それが見えなくなるまで、僕と若葉さんはターミナルの外へ見送った。
「…何渡したの?」
「マカロン。嘘吐いたお詫び」
「渉に嘘?」
「ああ。どんなお菓子が欲しいか聞き出す時に、作れないって嘘吐いたから」
「なんでそんな嘘…」
「嘘吐かなきゃ、手作りマカロン食べたいって言い出してたから…」
「最初っから成海にコントロールされてるじゃん…」
「まあ、そこは色々と…でも、渉が食べたいものって予め決まっていたからさ」
「何?」
「若葉さんの手作り菓子ならなんでもいいって」
「…バカじゃん。それで風邪引いてまで学校来て、私から菓子貰おうとか、本当にバカ」
顔を背けているけれど、彼女の耳元は赤め。
見えていないだけできっと、彼女の表情は晴れている。
「お兄さんお兄さんお兄さんお兄さん」
「何、冬月さん」
帰りの船の券をを購入した後、一息つこうと、ターミナルの中にある椅子へ腰掛ける。
それを見計らったように、冬月さんは声をかけてきてくれた。
「あ、こっち見てた幼女…」
「幼女じゃないですよ?」
「七歳は幼女だと思うな」
「え、七歳!?親は!?」
「親というか、保護者は外で飲んだくれてる」
「…え?」
「そんなことよりも、マカロン作れるんですか!?」
「あ、うん…あ、まだ余ったのあるよ。食べる?」
「食べます食べます!冬夜!マカロン食べましょ!」
「ん。彼方ちゃん」
「…冬夜君、かな。

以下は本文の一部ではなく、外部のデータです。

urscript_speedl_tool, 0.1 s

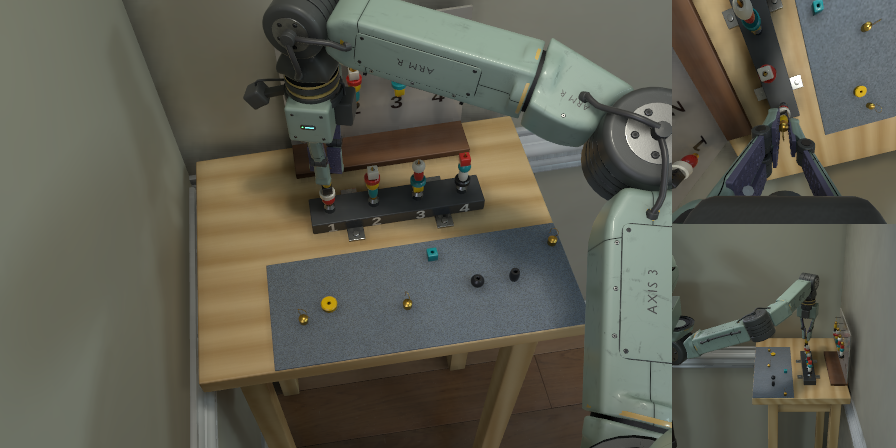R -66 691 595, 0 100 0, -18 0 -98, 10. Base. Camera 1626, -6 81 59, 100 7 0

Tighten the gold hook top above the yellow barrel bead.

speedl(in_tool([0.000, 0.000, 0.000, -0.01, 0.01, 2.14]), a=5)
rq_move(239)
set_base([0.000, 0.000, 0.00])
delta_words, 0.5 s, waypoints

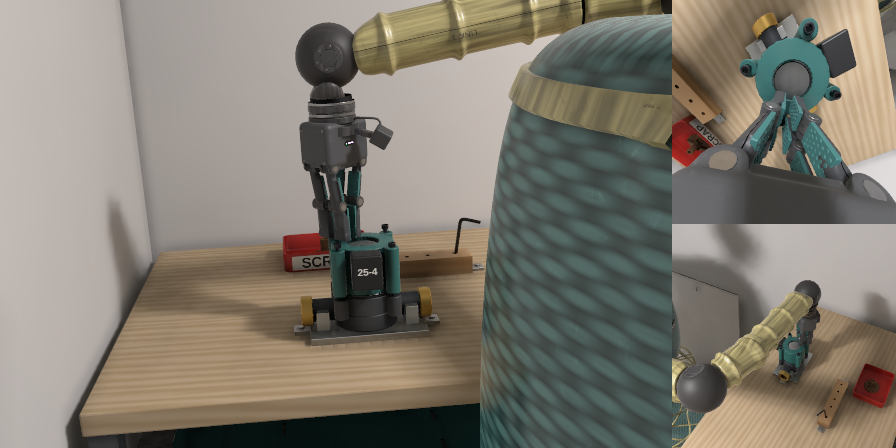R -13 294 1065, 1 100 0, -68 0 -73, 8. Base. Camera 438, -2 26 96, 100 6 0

お父さんは?」
「お外でいびきかいて寝ちゃった」
「…後でターミナル内に運ぶね」
「ありがとうございます」
「マカロンは作れるし、お人好し…面白いお兄さんですね。名前、伺っても?」
「え、今聞く?楠原成海。高校一年生」
「なるほどなるほど。では、今後とも長い縁を紡いでいきましょう、成海お兄さん?」
七歳の少女は大人顔負けの妖しい笑みを浮かべ、スカートを翻しつつ…マカロンを口に含んでは、嬉しそうに頬を押さえつける。
どうやらお気に召してくれたらしい。
それから、彼女達の保護者である神父を背負い、高陽奈への帰路を辿る。
まだまだこの不思議なちびっ子達との旅は続くらしい。